The presentation emphasized the connection between Breitling’s contemporary models and signature styles from its midcentury heyday. Kern kicked things off with the Superocean Heritage ’57 Capsule Collection of limited-volume wristwatches, designed to evoke a laidback 1960s surfer vibe.
“Recently we have built strong ties with the surfing community, a sport that perfectly reflects Breitling’s cool, relaxed lifestyle,” Kern said.
The new Superocean pieces span six references that retail from $4,380 to $5,690. There’s a classic black dial version on a black vintage-inspired leather strap, a blue dial on a brown vintage-inspired leather strap (both available on an integrated Ocean Classic stainless steel bracelet), and a two-tone style in 18k red gold with a black dial and black ceramic ring, on either a steel bracelet or gold leather strap.

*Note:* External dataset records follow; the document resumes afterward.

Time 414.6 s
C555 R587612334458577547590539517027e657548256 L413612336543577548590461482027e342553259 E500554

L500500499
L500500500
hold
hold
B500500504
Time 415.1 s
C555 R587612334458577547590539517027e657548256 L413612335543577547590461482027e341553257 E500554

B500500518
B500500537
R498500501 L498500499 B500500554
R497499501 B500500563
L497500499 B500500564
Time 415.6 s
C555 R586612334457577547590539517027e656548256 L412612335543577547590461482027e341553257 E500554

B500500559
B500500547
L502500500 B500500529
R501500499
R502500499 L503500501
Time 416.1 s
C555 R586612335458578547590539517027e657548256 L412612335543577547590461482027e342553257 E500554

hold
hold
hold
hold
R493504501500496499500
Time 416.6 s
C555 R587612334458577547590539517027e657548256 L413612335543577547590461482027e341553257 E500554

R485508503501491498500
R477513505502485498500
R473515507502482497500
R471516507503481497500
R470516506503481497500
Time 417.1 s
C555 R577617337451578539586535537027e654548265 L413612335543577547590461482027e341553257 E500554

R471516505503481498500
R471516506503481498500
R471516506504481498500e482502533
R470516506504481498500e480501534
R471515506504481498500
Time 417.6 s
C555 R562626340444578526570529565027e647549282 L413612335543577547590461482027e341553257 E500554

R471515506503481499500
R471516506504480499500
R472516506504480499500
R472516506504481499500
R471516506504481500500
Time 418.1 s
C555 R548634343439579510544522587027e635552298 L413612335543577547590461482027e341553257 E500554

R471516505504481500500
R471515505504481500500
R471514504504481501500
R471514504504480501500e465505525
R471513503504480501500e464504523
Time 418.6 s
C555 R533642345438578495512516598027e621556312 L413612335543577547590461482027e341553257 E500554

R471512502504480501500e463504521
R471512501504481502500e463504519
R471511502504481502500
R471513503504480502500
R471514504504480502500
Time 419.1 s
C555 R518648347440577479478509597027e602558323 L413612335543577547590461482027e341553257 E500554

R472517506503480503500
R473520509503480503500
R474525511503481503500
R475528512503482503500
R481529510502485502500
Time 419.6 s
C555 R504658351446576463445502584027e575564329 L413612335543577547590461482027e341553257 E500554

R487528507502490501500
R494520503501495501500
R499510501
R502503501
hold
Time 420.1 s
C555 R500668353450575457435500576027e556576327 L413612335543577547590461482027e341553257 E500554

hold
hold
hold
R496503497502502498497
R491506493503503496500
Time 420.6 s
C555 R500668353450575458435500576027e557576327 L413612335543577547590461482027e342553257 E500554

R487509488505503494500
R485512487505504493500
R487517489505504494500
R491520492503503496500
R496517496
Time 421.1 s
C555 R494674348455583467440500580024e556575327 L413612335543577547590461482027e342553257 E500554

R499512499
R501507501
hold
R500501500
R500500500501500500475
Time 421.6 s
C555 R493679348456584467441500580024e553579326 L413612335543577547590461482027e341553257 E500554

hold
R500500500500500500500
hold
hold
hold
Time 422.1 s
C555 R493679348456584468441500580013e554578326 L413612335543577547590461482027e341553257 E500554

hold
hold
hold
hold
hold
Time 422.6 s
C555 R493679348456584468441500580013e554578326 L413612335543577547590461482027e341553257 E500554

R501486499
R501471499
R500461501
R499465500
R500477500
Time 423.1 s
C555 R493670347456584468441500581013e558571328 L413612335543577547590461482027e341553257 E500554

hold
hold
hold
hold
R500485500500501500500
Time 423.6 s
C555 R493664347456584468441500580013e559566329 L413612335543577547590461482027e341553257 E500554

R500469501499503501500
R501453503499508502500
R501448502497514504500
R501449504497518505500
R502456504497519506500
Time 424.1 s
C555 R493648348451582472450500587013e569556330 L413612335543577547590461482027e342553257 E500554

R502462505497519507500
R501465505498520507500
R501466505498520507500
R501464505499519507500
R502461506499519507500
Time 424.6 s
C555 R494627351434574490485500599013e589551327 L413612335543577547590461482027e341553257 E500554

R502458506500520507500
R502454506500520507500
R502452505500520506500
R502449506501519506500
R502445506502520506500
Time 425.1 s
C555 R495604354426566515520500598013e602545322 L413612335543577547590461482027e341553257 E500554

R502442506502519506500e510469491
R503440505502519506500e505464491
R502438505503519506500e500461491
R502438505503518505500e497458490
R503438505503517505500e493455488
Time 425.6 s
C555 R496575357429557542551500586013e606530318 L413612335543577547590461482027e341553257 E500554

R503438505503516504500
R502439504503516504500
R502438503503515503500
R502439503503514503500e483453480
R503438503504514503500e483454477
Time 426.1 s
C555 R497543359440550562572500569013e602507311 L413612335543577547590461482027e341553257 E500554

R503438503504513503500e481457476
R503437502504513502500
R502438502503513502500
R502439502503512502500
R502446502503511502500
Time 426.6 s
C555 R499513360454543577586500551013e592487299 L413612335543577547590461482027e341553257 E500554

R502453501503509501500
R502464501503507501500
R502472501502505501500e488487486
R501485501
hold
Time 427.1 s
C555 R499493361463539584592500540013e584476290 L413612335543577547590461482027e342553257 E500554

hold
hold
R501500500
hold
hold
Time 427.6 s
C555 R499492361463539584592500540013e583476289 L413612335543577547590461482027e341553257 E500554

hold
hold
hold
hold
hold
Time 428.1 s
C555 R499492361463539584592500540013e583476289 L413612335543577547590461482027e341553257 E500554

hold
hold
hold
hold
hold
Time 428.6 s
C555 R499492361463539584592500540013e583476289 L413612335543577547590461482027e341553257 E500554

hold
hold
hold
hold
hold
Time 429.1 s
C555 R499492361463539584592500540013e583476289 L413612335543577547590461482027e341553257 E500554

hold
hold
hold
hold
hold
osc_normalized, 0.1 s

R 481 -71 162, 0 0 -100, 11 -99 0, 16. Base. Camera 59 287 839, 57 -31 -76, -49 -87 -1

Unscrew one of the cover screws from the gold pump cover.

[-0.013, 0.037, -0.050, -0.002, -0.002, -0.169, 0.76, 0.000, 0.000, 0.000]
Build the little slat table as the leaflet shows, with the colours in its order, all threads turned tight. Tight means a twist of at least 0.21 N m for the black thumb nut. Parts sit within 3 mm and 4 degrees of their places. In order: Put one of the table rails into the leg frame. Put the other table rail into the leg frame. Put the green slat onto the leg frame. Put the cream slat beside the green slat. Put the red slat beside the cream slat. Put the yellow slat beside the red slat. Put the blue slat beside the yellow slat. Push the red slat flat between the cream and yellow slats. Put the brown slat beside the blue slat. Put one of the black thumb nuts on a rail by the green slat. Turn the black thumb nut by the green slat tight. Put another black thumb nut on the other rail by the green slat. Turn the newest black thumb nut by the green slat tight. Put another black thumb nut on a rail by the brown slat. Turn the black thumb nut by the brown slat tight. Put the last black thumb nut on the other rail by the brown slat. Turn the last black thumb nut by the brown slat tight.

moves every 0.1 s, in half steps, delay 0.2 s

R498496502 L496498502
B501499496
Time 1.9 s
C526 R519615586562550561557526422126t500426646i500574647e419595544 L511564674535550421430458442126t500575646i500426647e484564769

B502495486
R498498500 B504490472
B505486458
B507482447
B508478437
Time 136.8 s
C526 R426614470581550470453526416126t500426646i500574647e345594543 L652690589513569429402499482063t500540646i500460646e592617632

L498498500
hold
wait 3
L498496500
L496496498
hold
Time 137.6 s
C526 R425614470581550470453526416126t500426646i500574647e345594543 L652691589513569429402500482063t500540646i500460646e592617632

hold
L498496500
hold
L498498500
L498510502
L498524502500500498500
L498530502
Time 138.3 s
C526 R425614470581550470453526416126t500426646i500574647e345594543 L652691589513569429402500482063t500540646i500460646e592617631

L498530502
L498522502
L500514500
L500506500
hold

The grooviest of the new Superoceans, however is a boutique-only rainbow model, the Superocean Heritage ’57 Limited Edition—which retails for $4,520 on a leather strap and $5,025 on a steel bracelet and is limited to 250 pieces. The model bears a bidirectional concave stainless steel bezel, black ceramic bezel ring and black dial, all of which sets off the “festival of color” on the dial: Super-LumiNova luminescent hour markers, hour and minute hands in a kaleidoscopic range of hues. Kern described the 42 mm piece as one of his favorite executions.
Breitling next revisits its famed mechanical chronograph, the 1984 Chronomat, with a contemporary collection of five models, retailing between $8,100 and $20,200—that Kern described as “all-purpose sports watches.” Housed in a reduced 42 mm case bearing the original Chronomat’s symmetrical silhouette, the models bring back the famed Rouleaux bracelet.
“It made the Chronomat the watch to have at the time,” Kern said. “It’s the perfect watch to be worn with anything from casual to tuxedo.”
The redesigned Chronomats are equipped with Breitling’s in-house B01 caliber and come with multiple dial options—silver, copper or blue with black contrasting chronograph counters or black with silver contrasting chronograph counters; a British racing green with black contrasting chronograph counters in the collection’s Bentley edition; or a standout salmon-colored dial with black counters.
The brand also unveiled six feminine references—ranging from $4,310 to $8,800—in the new Navitimer Automatic 35 collection, to answer “women’s desire for a more refined and elegant version of this icon,” Kern said.